Below 5 sites, do the math more carefully. Below 2 sites, you almost certainly don't need it.
For a broader look at how it stacks up against alternatives in real-world use, our Gravity Forms vs WPForms comparison and the best form plugins for WordPress agencies listicle are the natural next reads.
Frequently Asked Questions
Is Gravity Forms Elite really unlimited sites?
Yes — the Elite license has no site cap. You can activate it on as many client sites as you manage with a single license key. This is the single biggest reason agencies pick Elite over the Pro tier.
Does Gravity Forms charge more on renewal?
No. Renewal pricing matches the original purchase price across all three tiers, which is unusual in the WordPress plugin space where 50% renewal discounts (and matching price increases) are common.
Can I install Gravity Forms on a client site and transfer the license to them later?
Yes. The license is tied to your account, but you can transfer ownership of the site by helping the client purchase their own license and then deactivating yours from that site.
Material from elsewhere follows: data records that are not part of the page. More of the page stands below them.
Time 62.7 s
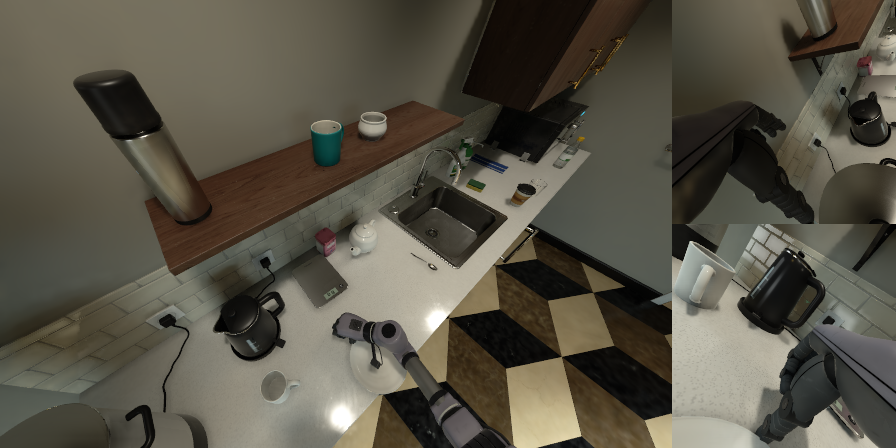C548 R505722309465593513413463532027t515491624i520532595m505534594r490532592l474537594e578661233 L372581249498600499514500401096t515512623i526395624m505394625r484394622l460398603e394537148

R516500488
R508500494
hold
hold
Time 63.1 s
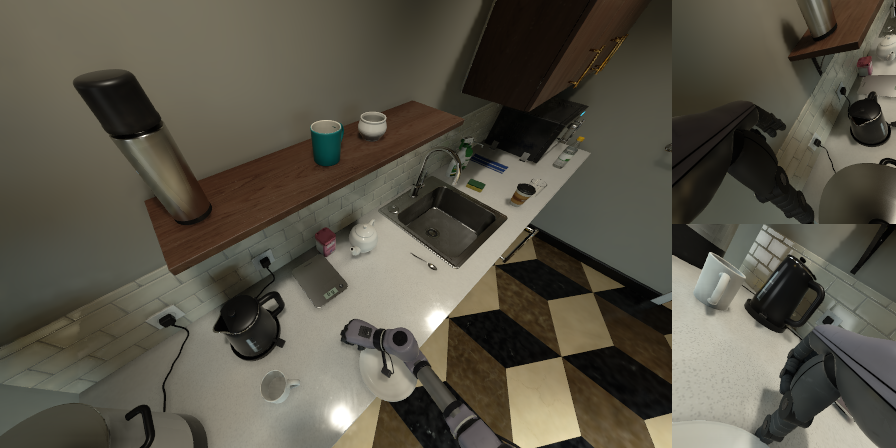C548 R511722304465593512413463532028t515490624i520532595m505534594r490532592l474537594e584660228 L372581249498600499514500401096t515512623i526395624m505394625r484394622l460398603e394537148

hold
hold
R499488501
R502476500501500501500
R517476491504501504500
Many agencies bundle Gravity Forms into their care plans and never transfer it.
What happens if my Gravity Forms license expires?
The plugin continues working — forms still submit, entries still save. You lose access to plugin updates, add-on downloads, and support. For security reasons, agencies should keep licenses active rather than running outdated form plugins.
Is the Pro license enough for a 3-site agency?
If you don't need Salesforce, HubSpot, Zoho, Webhooks, or other Elite-only add-ons, yes — Pro at $159 covers 3 sites with most marketing integrations (Mailchimp, ActiveCampaign, ConvertKit, Stripe, PayPal). The moment you need a CRM or webhook integration, you're upgrading.
Does Gravity Forms work with page builders like Elementor and Bricks?
Yes. Elementor has a native Gravity Forms widget. Bricks, Beaver Builder, Oxygen, and Breakdance all integrate via shortcodes or custom blocks. Styling inside page builders generally requires either CSS overrides or a styling add-on.
How does Gravity Forms compare to native HubSpot or Salesforce forms?
Native platform forms are simpler and pre-integrated, but they're locked into that platform's ecosystem and styling. Gravity Forms gives you a single form interface that can route to multiple destinations (CRM + email tool + webhook + database) without committing your client to any one platform. For agencies juggling clients on different stacks, that flexibility is the win.